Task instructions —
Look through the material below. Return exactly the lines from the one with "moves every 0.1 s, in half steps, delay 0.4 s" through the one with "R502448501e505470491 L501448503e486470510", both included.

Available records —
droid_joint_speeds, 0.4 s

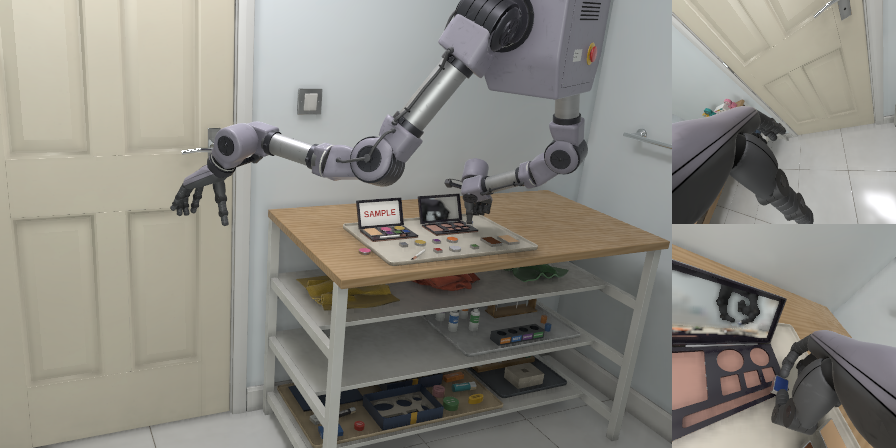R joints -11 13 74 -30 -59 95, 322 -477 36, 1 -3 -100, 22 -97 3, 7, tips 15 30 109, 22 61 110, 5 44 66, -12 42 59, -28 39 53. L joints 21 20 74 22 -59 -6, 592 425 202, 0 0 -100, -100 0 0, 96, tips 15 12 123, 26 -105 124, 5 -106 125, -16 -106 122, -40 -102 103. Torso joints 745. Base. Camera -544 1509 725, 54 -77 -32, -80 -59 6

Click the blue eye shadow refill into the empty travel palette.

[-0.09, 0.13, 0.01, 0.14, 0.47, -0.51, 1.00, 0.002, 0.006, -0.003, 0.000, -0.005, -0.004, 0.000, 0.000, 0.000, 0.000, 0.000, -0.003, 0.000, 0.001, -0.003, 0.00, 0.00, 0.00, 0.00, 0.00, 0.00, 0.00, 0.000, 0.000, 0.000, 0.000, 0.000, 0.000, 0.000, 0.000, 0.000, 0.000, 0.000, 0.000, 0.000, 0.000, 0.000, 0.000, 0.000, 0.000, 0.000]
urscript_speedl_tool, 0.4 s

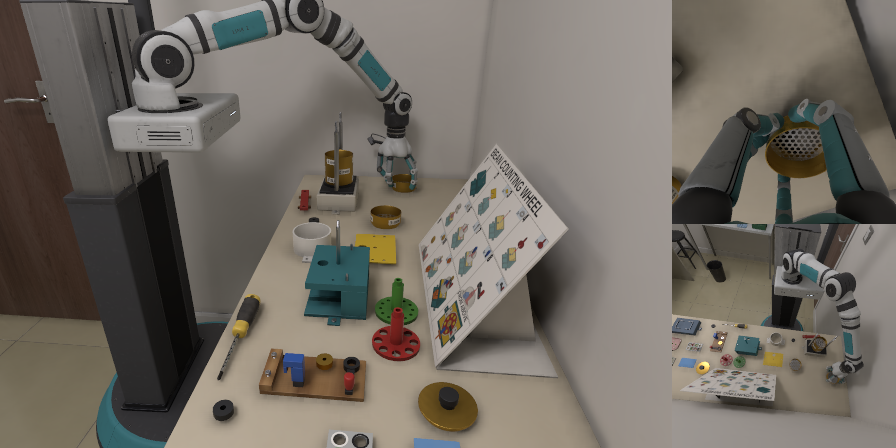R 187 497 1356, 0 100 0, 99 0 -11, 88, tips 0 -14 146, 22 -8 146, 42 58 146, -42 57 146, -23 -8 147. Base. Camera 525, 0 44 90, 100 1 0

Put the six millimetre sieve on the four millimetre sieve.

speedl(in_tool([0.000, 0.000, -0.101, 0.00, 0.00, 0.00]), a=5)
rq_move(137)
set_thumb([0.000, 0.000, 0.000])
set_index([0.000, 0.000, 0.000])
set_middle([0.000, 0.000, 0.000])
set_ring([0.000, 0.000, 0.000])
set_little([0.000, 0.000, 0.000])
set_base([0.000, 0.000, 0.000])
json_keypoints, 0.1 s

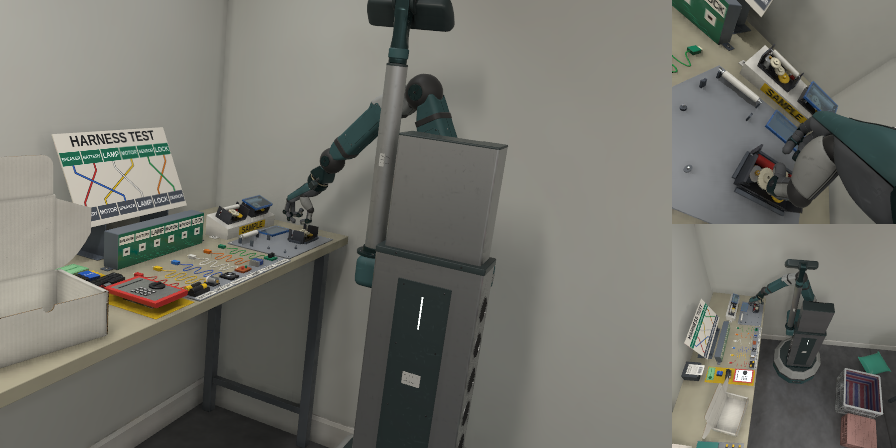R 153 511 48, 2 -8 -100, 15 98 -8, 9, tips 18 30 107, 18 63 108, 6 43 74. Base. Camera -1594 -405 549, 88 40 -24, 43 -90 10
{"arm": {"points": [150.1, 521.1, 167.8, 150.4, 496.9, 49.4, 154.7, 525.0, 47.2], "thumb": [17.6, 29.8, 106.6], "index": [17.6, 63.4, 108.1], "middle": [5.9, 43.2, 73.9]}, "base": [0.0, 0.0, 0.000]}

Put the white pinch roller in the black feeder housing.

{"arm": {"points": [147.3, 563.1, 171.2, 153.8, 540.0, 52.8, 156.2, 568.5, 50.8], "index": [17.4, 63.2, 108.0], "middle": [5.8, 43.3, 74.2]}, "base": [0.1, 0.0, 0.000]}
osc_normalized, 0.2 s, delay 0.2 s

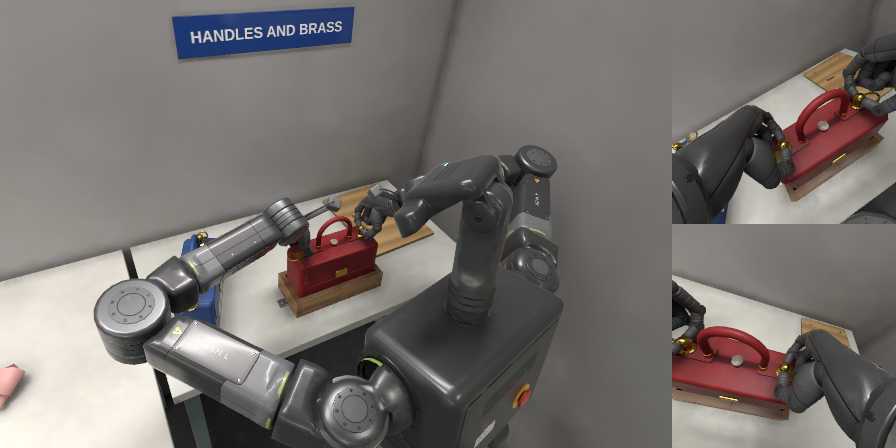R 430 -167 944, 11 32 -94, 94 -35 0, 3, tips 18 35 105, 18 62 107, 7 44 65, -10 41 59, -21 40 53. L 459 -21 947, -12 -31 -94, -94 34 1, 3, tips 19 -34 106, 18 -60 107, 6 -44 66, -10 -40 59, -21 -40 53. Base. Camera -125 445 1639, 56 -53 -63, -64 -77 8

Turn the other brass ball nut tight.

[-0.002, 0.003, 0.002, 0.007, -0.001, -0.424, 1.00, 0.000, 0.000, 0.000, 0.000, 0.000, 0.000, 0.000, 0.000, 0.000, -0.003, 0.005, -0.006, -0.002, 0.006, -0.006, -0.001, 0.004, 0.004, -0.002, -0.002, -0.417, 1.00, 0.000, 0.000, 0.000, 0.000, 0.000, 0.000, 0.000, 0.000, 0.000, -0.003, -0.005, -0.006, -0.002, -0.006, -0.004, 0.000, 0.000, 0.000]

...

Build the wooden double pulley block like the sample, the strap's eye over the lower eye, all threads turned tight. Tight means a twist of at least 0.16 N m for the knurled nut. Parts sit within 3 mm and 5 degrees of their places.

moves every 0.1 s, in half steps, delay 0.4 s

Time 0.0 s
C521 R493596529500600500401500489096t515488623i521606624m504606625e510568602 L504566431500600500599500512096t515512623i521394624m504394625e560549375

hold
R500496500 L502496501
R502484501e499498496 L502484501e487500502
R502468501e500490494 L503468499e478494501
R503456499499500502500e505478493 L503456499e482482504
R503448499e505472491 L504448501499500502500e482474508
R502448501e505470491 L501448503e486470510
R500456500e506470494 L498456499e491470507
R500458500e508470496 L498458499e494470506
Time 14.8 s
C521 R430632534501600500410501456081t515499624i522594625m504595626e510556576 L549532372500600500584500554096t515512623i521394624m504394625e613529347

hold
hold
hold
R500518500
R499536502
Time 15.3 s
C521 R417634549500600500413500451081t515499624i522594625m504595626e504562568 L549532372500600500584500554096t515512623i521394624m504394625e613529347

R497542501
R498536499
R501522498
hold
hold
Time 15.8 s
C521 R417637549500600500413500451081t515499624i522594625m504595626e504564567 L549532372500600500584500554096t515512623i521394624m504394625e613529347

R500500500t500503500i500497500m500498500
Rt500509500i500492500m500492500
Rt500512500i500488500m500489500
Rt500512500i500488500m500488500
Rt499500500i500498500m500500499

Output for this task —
moves every 0.1 s, in half steps, delay 0.4 s

Time 0.0 s
C521 R493596529500600500401500489096t515488623i521606624m504606625e510568602 L504566431500600500599500512096t515512623i521394624m504394625e560549375

hold
R500496500 L502496501
R502484501e499498496 L502484501e487500502
R502468501e500490494 L503468499e478494501
R503456499499500502500e505478493 L503456499e482482504
R503448499e505472491 L504448501499500502500e482474508
R502448501e505470491 L501448503e486470510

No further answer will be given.